Женщина от него отмахнулась. Накир не смутился. Мункар нахмурился. Слишком хороша, чтобы быть натуральной, подумал я. Такое тело не достается случайно - рождением, сочетанием генов, половым отбором, смешением рас. Над таким долго работают: моделируют, придирчиво отбирают линии и черты. У иных пристрастных к себе особ половина текущей жизни уходит на это, чтобы лишь в следующей задуманное воплотить - согласно собственным представлениям о себе и своей привлекательности.
Очевидно, эта особа знала о чарах такое, что прочему женскому полу только предстояло открыть. Словно проникла в тайну женственности дальше других. Словно сама была этой тайной. Ее дух вкупе с опытом прошедших жизней обнаруживал себя в каждой черте, каждом движении. В ее лице и фигуре заключалось такое, что влекло к ней больше, а вернее сказать - иначе, чем к просто красивым женщинам. Не томление плоти, не эротический путч, не рядовой и периодический зуд, который накатывает на любого мужчину. Это отстояло несколько в стороне от конкретного и прямолинейного варианта чувственности, с которым мы обыкновенно сталкиваемся. Это было влечение иного рода. Которое можно утолить только полным слиянием с этаким существом. Наверное, многие годы, а может и все сто, воспитывала, вырабатывала, создавала, выстраивала свою внутреннюю эротическую гармонию - подмечая, заимствуя, воруя, придумывая, примеривая на себя. Собирая по черточке, по штришку. Развивая и умножая дары. И вот душа осияла тело, одухотворила его. То есть, возвращаясь к теории Соломона Аркадьевича: хорошо приношенное тело 'бессознательно' вбирает в себя черты личности. Поистине нет пределов для совершенствования, если жизнь вечна, подумал я.

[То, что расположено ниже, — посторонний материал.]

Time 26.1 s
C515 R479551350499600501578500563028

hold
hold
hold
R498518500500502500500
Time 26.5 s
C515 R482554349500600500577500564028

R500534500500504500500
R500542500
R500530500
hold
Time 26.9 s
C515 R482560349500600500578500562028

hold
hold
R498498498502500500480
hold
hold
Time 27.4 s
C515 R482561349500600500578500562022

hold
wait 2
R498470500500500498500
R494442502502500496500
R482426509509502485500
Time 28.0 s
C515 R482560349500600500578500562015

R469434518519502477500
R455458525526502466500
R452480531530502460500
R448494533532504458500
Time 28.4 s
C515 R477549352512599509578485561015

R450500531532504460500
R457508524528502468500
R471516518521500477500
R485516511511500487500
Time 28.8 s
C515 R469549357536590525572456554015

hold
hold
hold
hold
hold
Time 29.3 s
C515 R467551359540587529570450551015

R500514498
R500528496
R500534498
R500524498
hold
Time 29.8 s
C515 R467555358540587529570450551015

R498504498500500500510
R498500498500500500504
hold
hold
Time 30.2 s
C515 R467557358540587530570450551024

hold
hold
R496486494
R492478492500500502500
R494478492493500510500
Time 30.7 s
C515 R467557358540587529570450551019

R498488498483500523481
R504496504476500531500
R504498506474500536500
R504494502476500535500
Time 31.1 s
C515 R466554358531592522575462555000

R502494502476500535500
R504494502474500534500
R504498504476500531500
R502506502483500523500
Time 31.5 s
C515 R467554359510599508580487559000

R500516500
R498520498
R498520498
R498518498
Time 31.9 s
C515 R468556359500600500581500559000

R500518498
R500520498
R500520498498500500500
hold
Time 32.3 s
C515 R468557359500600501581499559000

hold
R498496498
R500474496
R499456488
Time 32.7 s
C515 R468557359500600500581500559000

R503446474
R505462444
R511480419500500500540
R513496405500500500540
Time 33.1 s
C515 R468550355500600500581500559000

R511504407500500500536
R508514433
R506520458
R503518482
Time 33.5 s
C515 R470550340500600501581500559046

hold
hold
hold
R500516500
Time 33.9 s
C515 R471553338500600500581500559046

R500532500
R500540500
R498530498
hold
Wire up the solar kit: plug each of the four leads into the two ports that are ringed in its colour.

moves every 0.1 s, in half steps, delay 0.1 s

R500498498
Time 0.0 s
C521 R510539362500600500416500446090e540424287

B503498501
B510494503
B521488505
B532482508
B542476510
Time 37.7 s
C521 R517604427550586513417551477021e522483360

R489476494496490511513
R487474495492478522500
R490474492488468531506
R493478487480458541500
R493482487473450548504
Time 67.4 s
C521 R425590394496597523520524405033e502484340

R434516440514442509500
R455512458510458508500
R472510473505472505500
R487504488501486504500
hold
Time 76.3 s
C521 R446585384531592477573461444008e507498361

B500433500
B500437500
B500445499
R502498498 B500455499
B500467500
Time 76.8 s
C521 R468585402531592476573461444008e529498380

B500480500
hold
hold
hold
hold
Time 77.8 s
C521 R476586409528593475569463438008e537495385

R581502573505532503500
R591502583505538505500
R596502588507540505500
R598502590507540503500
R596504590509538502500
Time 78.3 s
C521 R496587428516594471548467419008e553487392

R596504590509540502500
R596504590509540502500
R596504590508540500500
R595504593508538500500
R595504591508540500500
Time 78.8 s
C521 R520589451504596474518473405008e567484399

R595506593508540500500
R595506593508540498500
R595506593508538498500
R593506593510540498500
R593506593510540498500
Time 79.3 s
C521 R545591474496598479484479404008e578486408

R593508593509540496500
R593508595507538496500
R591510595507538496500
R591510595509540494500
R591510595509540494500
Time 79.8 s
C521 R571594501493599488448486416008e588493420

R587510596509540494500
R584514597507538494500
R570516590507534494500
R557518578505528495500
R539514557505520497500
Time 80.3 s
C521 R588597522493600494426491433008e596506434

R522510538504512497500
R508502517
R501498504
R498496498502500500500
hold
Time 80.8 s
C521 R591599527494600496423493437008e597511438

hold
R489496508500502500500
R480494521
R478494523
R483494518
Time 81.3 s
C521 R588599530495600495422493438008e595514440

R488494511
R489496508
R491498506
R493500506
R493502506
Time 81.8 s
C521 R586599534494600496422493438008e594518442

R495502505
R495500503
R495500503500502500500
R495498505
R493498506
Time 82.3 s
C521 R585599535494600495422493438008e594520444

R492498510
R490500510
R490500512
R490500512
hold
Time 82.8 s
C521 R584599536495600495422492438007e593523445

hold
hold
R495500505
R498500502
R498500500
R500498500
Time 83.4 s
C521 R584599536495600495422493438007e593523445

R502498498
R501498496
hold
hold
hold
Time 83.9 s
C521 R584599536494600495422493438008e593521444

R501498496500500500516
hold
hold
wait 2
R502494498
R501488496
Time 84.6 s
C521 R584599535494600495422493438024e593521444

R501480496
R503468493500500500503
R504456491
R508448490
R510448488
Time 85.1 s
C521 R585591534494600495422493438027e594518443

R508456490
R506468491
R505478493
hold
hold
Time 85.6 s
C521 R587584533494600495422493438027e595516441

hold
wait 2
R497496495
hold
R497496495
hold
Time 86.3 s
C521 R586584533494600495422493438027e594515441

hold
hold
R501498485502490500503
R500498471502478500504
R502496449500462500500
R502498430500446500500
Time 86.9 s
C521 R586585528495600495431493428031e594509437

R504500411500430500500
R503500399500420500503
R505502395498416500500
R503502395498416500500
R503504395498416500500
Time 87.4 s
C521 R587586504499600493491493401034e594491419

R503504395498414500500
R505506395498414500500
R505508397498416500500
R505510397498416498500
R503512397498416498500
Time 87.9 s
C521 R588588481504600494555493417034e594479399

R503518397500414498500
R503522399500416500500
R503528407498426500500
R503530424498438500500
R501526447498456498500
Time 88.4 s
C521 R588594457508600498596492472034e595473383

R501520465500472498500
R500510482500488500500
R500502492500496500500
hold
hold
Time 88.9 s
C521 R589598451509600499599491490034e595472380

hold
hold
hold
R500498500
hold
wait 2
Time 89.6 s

Дознаватели были не столь впечатлительны. Им она примелькалась. А может, на мне сказывался продолжительный карантин.
- Маньяков, словно магнитом, манит, - говорил между тем Накир, в то время как я пытался избавиться от наваждения. - Со страшной силой, неудержимо почти. У нас восемь нераскрытых убийств этой женщины. Три ее трупа так и не были найдены. Говорят, что при жизни были не менее хороши. Наверное, сексуальная аура вместе с личностью мигрирует из тела в тело, как вы считаете? Пришлось устраивать ее секретаршей, чтоб все время была на виду. Живет на складе улик. Да вы не ерзайте. Может, к табуретке вас приторочить? Как того Одиссея к мачте, чтоб не кинулся на сирен. - Он немного понаблюдал, как женщина наполняет чашки. - Я б и сам кинулся, да не позволяет полицейское целомудрие. Однако двигайте ближе свою табуреточку. Не бойтесь, она не привинчена. Чай будем пить, а то - ничего не евши, ничего не пивши, ничего никому не скажу.
Его словесная живость плохо сочеталась с чеканными чертами лица, холодными в своей арийской надменности. Подвижность, с какой он сновал, меняя места и позы, жестикулировал, сопровождая свои никчемные речи, подошла бы комику немого кино, но не этому телу.
Не то Мункар. Он как уселся на свой стул, так и прилип к нему. Тем не менее, было в его сидении нечто зловещее. В его уродливости - свой смысл. Иногда специально выбирают себе лицо простака или мудреца или сатира. Не обинуясь, напяливают личины, скопированные с известных в прошлом людей. И даже заимствуют черты от различных особей. Люди скрытные пользуются такой возможностью всяко. В профиль - например, Грибоедов, анфас - Наполеон. Или придумывают себе такое, что далеко отстоит от истинных интересов, специфики службы и внутреннего мира самой личности. Иногда это связано с профессией: политик, жулик, шпион. Или как в нашем случае - сотрудник депо.